Powdered Chalk Is the Best Chalk Overall
Perhaps the most common chalk used is the standard powdered chalk created from magnesium carbonate. There are solid blocks available that you can buy and then crush for your chalk bag. You can also buy it already crushed and ready to use.
Blocks of chalk were used in the early days of rock climbing but now are replaced by the more common powdered variety. Powdered chalk can be straight magnesium carbonate or specially formulated with drying agents.
Powdered chalk is often more expensive than other varieties, but when added to your chalk bag, you won’t find a better option for outdoor rock climbing.
Use Chalk Balls for Training
While powdered chalk is best, chalk balls can be used for indoor rock-climbing training. Indoor rock-climbing businesses often outlaw powdered chalk because of its tendency to fall out of chalk bags. It lingers in the air and makes a tremendous mess at the indoor facilities.

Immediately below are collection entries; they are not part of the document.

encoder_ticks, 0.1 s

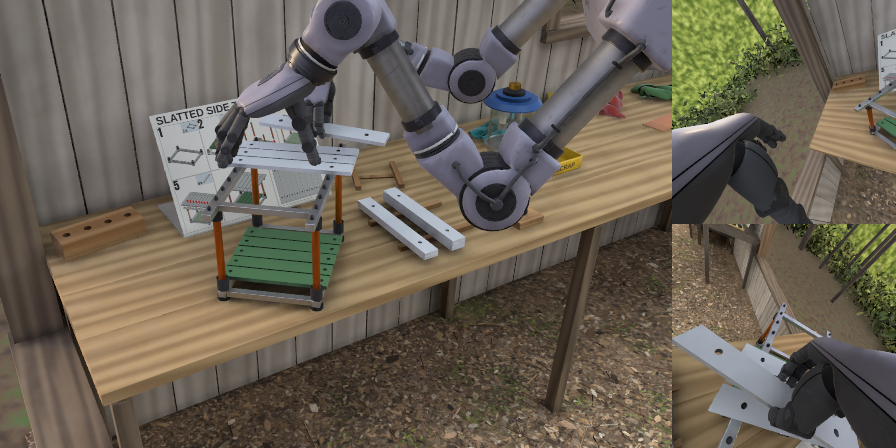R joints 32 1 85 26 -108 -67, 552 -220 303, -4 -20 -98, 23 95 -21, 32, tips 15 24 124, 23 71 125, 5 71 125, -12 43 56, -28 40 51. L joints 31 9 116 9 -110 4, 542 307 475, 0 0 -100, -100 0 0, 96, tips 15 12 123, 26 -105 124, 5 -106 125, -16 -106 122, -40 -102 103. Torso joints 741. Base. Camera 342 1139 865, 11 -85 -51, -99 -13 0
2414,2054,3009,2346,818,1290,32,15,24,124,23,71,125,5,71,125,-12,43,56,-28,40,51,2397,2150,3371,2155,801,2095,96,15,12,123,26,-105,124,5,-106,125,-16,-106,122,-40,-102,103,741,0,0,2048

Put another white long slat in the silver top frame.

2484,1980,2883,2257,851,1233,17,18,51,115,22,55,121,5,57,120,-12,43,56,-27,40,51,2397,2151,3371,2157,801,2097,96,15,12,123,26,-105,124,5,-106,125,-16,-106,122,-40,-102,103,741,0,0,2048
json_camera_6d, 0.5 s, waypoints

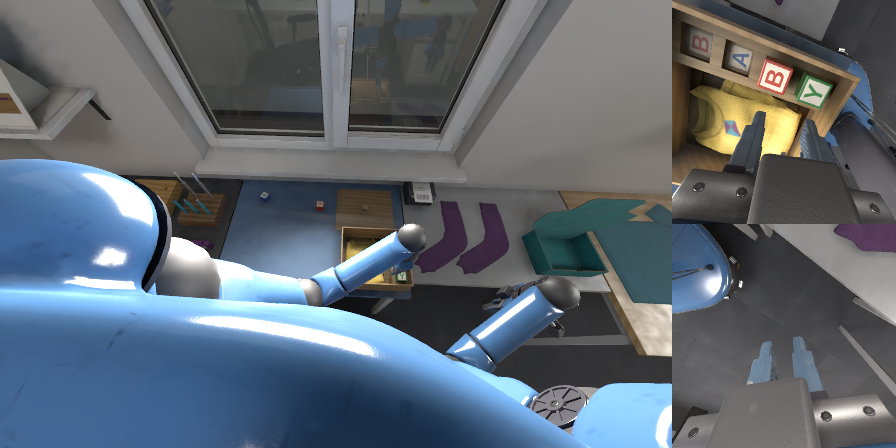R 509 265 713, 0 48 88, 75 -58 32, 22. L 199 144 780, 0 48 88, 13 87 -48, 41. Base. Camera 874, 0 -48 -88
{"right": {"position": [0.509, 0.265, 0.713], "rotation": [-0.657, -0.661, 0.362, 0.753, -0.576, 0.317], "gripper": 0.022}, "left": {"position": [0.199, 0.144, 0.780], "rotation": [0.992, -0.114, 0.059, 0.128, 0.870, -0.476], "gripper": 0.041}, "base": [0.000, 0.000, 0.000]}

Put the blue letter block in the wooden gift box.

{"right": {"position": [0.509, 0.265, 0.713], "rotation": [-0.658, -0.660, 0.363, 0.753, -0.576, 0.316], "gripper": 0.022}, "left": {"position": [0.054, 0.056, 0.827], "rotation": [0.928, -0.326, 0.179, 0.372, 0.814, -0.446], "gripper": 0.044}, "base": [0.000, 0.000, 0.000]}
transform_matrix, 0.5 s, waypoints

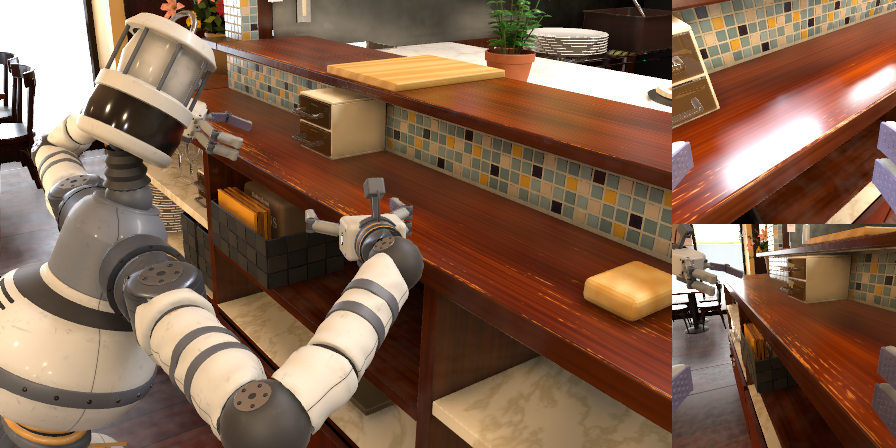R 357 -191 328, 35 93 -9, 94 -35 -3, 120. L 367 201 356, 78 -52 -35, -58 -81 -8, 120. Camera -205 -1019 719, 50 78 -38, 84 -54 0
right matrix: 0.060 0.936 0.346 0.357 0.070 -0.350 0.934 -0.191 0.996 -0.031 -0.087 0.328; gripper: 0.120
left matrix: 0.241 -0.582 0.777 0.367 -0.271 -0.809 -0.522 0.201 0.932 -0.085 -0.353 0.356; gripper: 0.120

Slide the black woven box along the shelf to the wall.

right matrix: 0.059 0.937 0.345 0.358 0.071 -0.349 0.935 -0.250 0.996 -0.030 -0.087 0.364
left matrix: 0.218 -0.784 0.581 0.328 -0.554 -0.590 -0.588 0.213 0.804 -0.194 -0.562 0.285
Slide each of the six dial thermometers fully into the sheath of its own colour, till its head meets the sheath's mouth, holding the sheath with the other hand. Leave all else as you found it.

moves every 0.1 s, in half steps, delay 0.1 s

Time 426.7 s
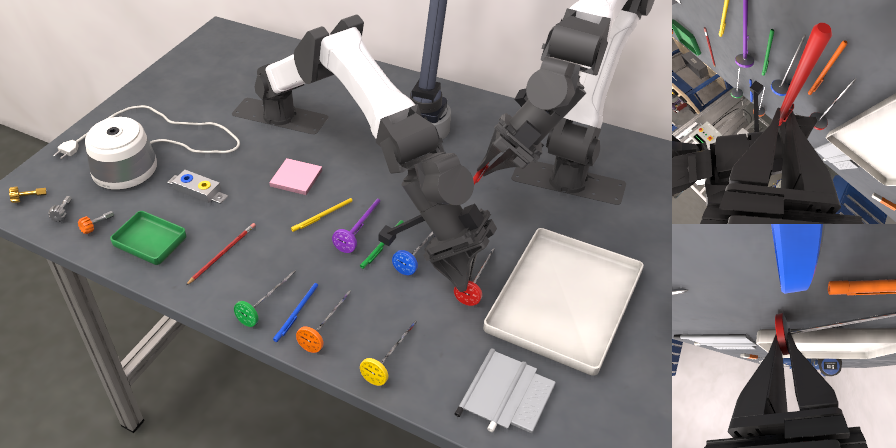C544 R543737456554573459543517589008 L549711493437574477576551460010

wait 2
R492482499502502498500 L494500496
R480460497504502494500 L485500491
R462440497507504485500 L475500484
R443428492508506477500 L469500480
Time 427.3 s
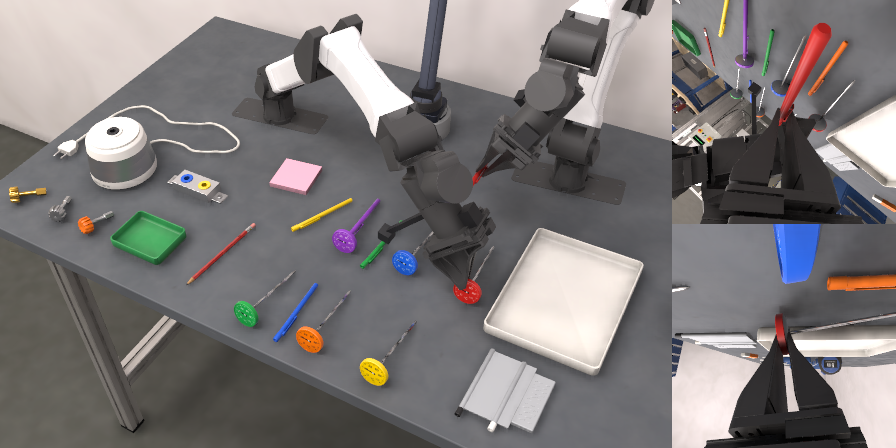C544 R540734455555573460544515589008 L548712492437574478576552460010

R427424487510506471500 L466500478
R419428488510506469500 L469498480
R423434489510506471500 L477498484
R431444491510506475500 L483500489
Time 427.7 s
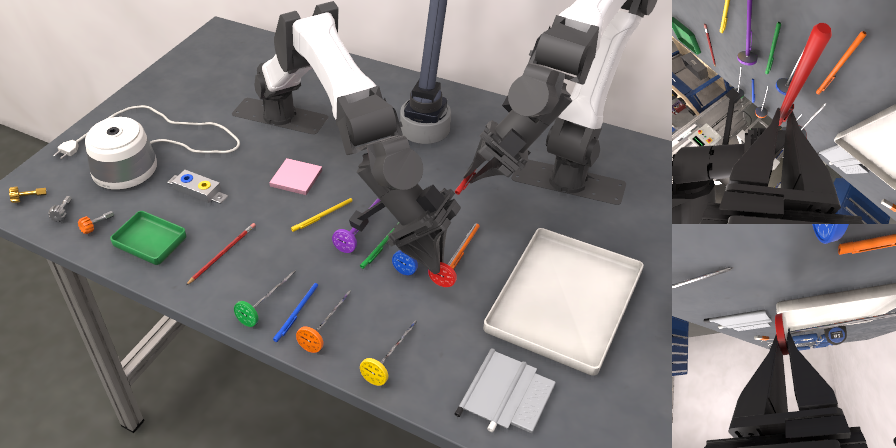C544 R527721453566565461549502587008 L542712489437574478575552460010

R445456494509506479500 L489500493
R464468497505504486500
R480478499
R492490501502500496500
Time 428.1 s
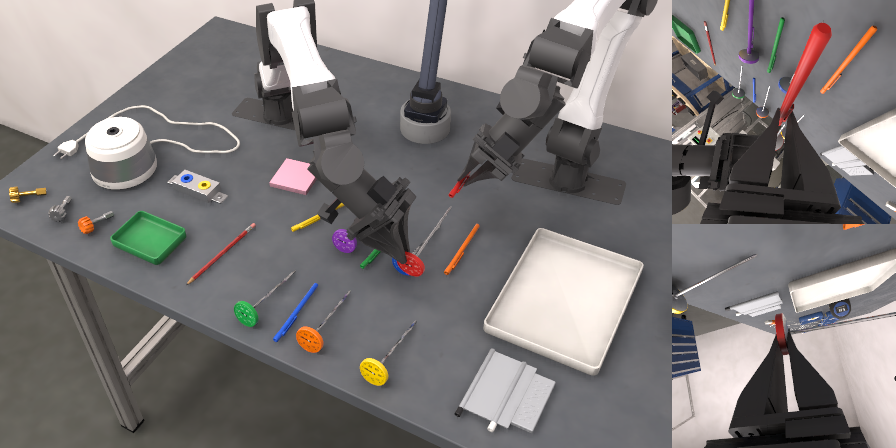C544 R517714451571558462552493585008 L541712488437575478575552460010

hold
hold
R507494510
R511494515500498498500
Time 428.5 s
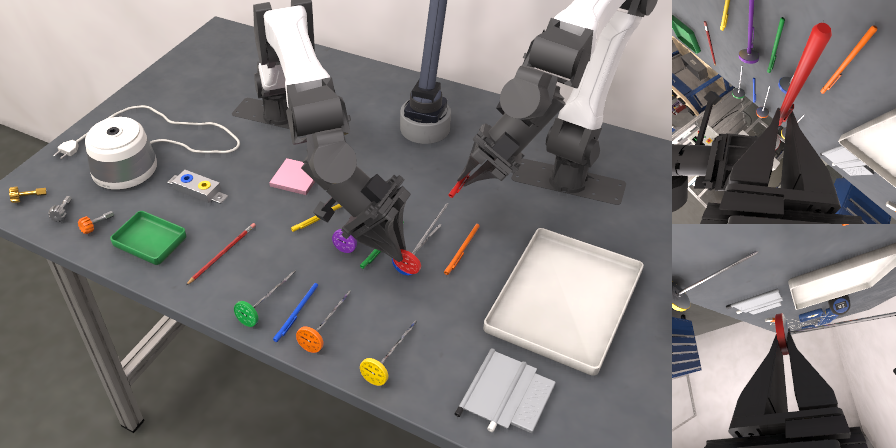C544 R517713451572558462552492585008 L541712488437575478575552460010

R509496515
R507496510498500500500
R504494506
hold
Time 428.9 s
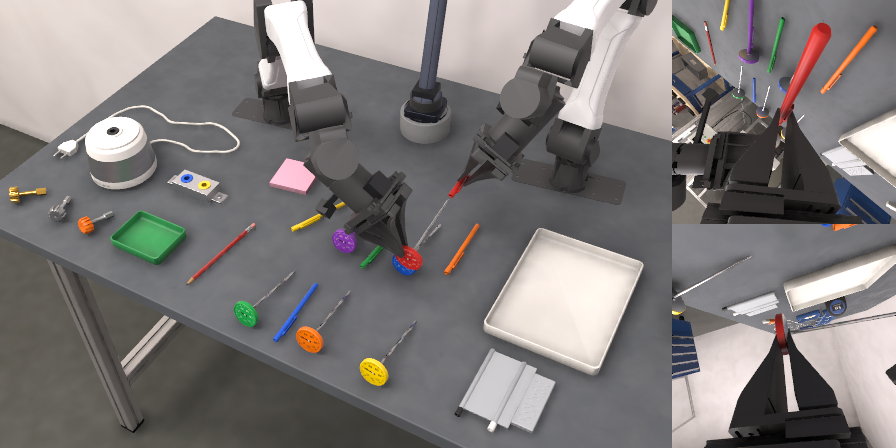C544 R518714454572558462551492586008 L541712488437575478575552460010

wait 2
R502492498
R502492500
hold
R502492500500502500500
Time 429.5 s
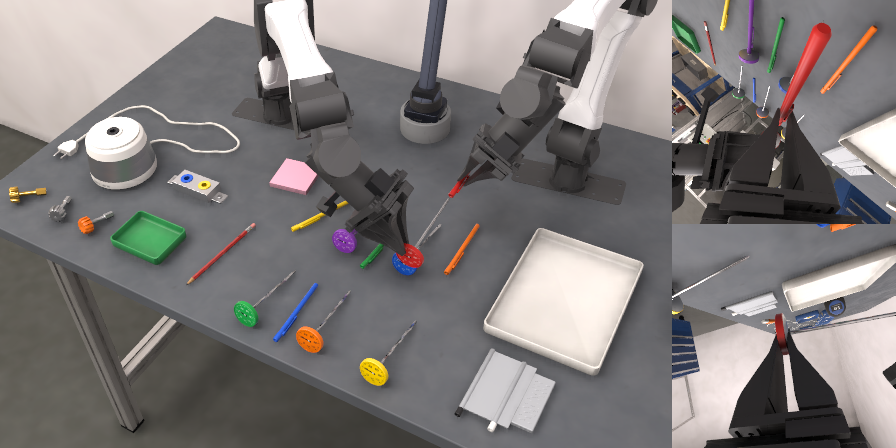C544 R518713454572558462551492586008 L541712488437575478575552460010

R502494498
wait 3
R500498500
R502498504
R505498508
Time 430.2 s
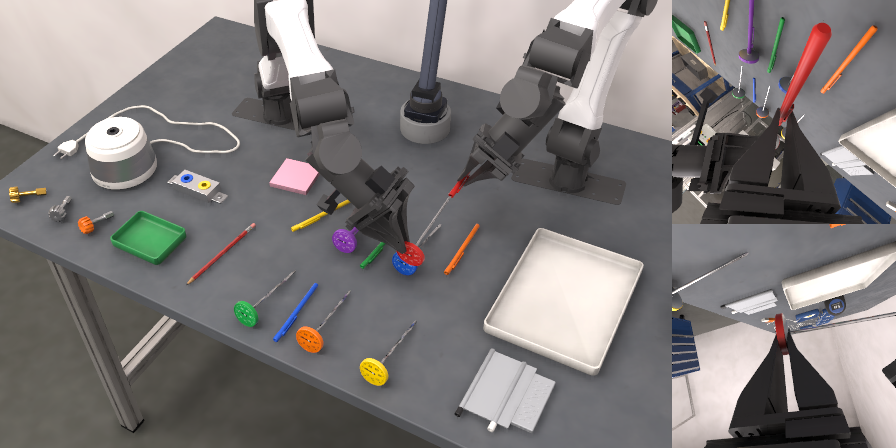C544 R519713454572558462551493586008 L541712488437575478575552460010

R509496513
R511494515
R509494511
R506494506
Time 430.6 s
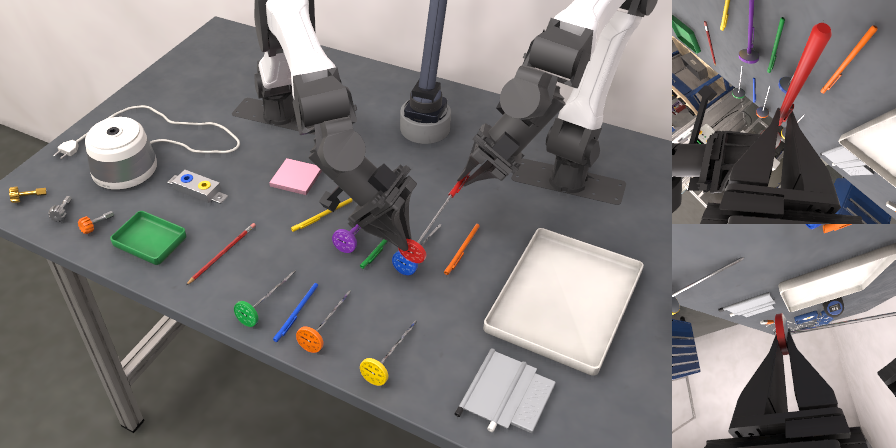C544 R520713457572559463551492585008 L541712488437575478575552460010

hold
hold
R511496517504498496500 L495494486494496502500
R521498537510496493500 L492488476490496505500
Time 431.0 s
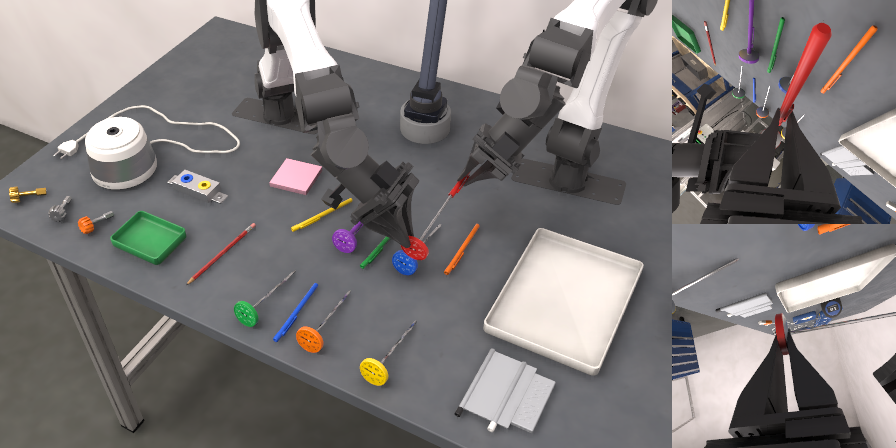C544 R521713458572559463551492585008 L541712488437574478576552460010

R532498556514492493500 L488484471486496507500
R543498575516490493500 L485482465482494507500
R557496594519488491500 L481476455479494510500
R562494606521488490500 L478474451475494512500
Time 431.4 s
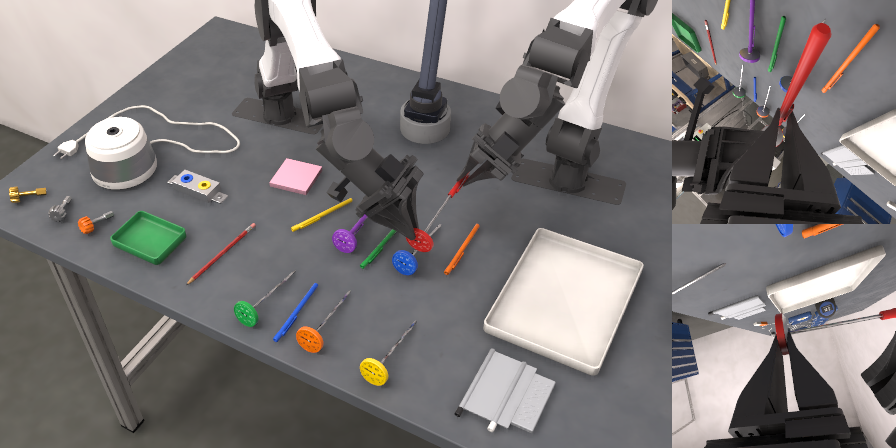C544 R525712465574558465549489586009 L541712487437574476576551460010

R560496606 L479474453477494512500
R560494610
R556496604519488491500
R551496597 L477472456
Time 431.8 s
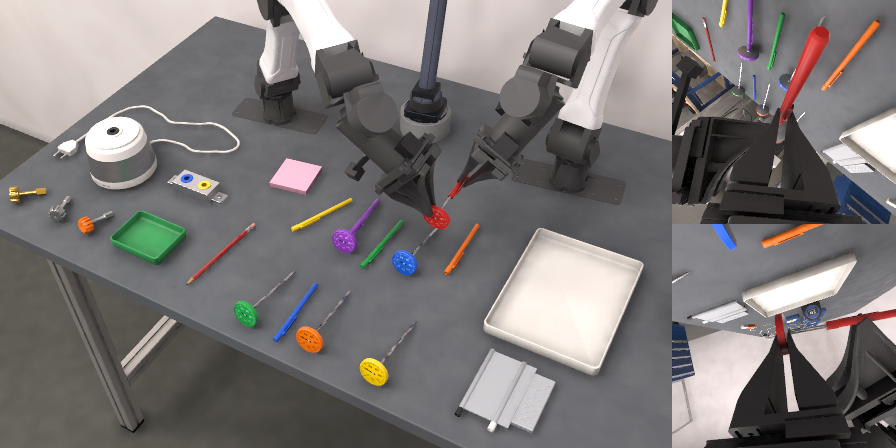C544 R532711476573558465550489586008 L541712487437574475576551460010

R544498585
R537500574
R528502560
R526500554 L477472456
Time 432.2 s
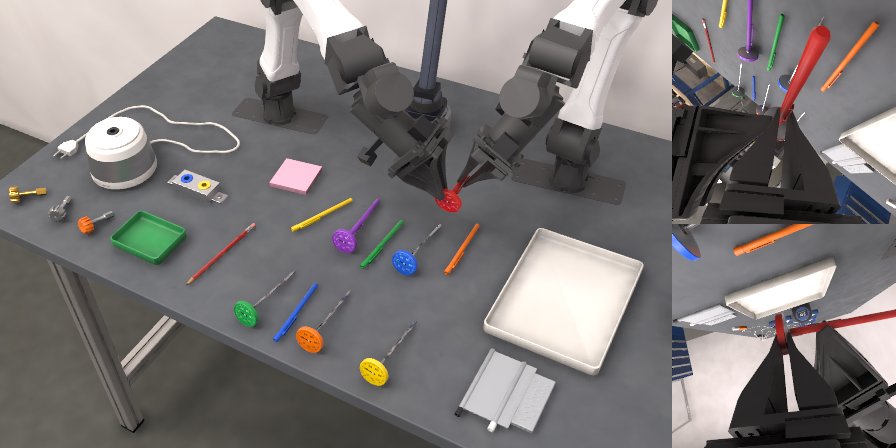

Instead, they do allow chalk balls. They’re small sacks filled with chalk and sewn shut. The bags are porous, so they allow chalk to leave, but not fall out and dirty the air or ground.
The biggest problem with chalk balls is it can be difficult to get a complete coating. It’s not an issue at indoor facilities because the climbs are short. It can be an issue if used for outdoor rocking climbing.
Chalk balls are great for training because you get the feeling of powdered chalk but at an indoor facility.
Liquid Chalk for Indoor Climbing
Indoor climbing facilities aren’t fans of powdered chalks, so liquid chalk was created just for them. You squirt the liquid chalk on your hands and let it dry. What’s left is a fine coating of chalk; it’s put on before climbing.
There’s little white dust and it lasts longer than standard chalk. The biggest downside for using liquid chalk outdoors is the drying time. You’ll have to wait until it dries before continuing.
Indoor facilities are short climbs and one application may be enough.
Choose Your Chalk Wisely
When it comes to the best chalk, it’s all about the situation. Powdered chalk is the best choice for outdoor climbing because it’s easy to administer and you don’t have to wait. You can use chalk balls either indoor or outdoor but be careful of coverage.